Dielectric and Pyroelectric Properties of Thick Film Ferromagnetic - Piezoelectric Structures

TL;DR

This study investigates the dielectric and pyroelectric properties of multilayer ferromagnetic-piezoelectric composites, revealing varied pyroelectric responses depending on material combinations and proposing a model to explain these behaviors.

Contribution

It provides experimental data on pyroelectric effects in various ferromagnetic-PZT multilayers and introduces a model to understand the observed differences in pyroelectric behavior.

Findings

Most structures showed pyroelectric current with varying coefficients.

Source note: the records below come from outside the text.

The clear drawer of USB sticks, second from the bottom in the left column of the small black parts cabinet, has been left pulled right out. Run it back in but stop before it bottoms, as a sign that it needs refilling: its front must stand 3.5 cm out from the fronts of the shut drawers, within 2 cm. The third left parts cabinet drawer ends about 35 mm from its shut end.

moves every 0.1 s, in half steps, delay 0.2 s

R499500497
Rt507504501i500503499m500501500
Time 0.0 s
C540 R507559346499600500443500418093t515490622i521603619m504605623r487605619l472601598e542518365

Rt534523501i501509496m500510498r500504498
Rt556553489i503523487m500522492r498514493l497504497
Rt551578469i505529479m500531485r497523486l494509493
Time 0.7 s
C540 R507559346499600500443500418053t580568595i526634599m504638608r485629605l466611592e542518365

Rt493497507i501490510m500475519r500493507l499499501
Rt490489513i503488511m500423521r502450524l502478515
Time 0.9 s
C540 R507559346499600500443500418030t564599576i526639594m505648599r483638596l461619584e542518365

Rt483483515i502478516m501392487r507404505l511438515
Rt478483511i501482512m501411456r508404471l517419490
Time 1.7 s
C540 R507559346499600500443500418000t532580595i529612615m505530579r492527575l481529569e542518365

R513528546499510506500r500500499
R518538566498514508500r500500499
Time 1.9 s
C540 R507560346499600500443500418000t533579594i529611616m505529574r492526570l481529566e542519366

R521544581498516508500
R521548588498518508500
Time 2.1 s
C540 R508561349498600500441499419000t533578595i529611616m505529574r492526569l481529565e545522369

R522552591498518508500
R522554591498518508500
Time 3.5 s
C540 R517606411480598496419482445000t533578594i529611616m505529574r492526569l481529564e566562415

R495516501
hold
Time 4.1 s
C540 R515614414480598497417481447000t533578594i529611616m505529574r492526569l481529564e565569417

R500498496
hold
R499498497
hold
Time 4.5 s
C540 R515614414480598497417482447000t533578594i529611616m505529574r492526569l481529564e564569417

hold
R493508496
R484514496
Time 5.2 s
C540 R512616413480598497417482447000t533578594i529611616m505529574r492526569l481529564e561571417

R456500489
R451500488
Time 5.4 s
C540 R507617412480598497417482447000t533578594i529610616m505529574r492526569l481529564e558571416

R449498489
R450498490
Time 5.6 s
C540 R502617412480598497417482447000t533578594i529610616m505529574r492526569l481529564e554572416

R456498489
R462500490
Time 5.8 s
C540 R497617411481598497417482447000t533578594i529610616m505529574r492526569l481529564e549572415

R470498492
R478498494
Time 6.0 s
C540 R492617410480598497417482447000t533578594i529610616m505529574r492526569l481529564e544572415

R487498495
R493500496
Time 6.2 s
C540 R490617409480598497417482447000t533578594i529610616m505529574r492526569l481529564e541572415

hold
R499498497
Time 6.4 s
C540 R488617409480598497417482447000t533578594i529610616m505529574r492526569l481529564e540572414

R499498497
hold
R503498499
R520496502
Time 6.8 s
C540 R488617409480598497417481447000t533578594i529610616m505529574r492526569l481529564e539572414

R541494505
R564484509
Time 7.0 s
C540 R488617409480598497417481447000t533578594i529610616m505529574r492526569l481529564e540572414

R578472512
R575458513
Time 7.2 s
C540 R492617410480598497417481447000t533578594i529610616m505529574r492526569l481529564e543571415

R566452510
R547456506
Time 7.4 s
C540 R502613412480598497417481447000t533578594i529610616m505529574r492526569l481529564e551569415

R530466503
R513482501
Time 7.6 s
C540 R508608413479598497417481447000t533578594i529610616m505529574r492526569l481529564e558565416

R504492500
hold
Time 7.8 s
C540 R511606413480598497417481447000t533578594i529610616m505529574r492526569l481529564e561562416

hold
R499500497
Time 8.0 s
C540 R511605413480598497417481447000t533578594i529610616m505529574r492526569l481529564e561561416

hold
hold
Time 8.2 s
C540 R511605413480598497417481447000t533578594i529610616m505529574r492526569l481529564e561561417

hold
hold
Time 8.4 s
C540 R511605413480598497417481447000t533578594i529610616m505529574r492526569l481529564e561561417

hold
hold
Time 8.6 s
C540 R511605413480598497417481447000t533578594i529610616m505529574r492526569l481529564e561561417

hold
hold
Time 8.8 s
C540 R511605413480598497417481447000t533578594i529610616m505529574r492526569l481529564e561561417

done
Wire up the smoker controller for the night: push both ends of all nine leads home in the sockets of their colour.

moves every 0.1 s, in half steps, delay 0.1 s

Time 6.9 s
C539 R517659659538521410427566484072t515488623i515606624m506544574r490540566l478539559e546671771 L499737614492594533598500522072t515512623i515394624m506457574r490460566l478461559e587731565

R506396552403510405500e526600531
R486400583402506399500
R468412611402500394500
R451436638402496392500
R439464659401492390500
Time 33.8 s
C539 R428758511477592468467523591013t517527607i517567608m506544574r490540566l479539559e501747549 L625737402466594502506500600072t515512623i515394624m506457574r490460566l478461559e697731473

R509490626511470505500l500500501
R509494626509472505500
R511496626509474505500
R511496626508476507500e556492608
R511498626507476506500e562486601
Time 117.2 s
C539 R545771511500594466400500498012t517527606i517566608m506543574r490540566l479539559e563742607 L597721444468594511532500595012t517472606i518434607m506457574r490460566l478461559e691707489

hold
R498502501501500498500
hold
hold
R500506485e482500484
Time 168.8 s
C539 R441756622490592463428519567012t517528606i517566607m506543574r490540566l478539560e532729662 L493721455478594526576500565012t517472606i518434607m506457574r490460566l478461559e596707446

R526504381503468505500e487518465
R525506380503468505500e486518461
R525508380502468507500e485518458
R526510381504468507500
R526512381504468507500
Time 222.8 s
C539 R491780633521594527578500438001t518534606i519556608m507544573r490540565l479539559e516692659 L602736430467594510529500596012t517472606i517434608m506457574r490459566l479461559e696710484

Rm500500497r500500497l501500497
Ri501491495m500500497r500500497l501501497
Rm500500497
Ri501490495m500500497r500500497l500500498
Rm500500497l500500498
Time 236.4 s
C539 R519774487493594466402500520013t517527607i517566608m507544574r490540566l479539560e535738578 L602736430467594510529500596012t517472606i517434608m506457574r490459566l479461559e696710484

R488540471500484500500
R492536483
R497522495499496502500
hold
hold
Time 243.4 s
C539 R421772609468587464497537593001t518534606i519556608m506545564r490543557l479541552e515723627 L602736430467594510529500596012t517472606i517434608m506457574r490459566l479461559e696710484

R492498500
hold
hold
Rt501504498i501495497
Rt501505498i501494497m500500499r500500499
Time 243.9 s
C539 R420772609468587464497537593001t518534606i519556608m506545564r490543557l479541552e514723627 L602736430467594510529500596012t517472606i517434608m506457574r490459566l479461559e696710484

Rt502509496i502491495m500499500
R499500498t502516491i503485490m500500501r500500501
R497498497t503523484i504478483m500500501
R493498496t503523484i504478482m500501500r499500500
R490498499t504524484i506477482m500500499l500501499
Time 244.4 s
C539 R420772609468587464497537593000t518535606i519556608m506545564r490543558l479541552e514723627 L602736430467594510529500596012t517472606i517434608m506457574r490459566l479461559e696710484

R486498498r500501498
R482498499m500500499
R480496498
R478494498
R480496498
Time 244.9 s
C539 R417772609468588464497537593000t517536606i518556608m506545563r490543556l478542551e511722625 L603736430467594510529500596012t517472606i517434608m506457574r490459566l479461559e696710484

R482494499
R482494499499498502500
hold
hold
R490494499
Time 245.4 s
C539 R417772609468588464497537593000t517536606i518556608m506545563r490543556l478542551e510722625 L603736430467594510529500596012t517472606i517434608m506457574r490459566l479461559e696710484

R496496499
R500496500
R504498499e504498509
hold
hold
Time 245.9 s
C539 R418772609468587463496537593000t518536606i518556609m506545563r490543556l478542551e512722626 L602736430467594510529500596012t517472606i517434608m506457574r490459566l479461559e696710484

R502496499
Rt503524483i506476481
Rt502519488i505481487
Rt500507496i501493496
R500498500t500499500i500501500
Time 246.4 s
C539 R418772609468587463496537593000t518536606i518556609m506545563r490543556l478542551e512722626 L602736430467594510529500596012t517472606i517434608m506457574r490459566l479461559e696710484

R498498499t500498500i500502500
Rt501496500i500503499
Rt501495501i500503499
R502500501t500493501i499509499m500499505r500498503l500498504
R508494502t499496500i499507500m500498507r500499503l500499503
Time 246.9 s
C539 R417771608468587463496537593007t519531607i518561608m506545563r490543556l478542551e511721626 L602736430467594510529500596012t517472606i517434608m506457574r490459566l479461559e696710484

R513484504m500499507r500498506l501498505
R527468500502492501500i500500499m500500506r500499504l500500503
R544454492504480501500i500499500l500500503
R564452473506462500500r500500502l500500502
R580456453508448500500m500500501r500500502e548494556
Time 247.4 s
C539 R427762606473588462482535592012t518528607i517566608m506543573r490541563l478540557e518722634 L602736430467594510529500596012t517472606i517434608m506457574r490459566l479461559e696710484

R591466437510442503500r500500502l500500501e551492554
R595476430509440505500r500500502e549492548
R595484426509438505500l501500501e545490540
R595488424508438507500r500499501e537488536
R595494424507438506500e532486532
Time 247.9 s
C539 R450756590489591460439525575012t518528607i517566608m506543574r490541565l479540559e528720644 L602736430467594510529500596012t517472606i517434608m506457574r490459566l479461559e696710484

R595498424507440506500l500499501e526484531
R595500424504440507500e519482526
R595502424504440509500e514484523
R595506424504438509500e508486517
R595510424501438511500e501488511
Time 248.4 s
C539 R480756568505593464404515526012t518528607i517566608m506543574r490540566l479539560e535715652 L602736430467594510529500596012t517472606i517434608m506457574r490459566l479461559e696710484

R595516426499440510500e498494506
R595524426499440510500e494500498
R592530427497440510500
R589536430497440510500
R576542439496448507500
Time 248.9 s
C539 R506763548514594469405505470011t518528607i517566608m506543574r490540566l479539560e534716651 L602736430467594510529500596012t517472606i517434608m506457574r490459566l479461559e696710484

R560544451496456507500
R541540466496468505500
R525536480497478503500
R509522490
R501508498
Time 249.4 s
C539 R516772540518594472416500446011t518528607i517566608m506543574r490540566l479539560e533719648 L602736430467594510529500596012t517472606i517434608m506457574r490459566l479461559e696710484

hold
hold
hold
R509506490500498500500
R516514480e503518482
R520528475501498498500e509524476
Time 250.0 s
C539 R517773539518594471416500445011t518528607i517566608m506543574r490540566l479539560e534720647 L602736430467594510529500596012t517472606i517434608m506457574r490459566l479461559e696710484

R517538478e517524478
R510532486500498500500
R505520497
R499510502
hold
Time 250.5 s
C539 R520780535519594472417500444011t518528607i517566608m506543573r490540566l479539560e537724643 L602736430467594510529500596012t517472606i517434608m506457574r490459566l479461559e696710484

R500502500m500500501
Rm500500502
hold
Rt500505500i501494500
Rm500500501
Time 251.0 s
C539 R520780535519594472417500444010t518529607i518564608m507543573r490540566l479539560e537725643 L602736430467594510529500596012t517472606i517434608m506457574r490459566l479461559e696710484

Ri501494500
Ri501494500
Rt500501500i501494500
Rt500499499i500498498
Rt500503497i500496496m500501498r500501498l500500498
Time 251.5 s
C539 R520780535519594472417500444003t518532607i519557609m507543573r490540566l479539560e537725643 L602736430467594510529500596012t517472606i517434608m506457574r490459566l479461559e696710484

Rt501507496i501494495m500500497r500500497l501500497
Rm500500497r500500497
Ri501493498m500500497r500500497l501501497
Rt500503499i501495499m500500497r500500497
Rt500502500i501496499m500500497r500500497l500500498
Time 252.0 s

NFO1-PZT had pyroelectric coefficients from 0.01 to 10 nC/(cm^2 K).

LFM-PZT and CFO-PZT showed large thermal currents but weak pyroelectric effects.

Abstract

Layered ferromagnetic-piezoelectric composites show mechanical strain mediated electromagnetic coupling. Here we discuss dielectric and piezoelectric properties of ferrite-lead zirconate titanate (PZT) and lanthanum manganite-PZT samples. Results of our investigations on dielectric and pyroelectric properties of multilayer ferromagnetic-piezoelectric are presented here. Lead zircinate-titanate PbZrxTi1-xO3 (PZT) was used for the piezoelectric phase in all the structures. The following materials were used for the ferromagnetic component: nickel-zinc ferrites Ni0.9Zn 0.1Fe2O4 (NFO1) and Ni0.8Zn0.2Fe2O4 (NFO2), cobalt ferrite (CFO), lithium ferrite (LFO), lanthanum strontium manganite La0.7Sr0.3MnO3 (LSM), and lanthanum-calcium manganite La0.7Ca0.3MnO3 (LCM). The pyroelectric effect was studied by measuring the current J flowing through a closed loop containing the sample and an electrometer as the sample temperature T was slowly varied at the rate 0.1 K/s. Polarized PZT layers generate a pyroelectric current as the temperature changes. The main indicator of pyroelectric nature of the current is the sign reversal when the thermal cycle is switched from heating to cooling. Almost all of the multilayer structures showed a pyroelectric current, but the pyroelectric coefficient varied in a wide range. (i) For NFO1-PZT system the coefficient was in the range 0.01 - 10 nC/(cm2 K), depending on the temperature. (ii) CFO-PZT and LFO-PZT structures showed a large thermal current and a weak pyroelectric effect. (iii) Thermal currents, however, were absent in LCM-PZT within the temperature range from the room temperature to 400 K. (iv) In LSM-PZT, the thermal current exceeded the pyroelectric current. A model is proposed for an understanding of these results.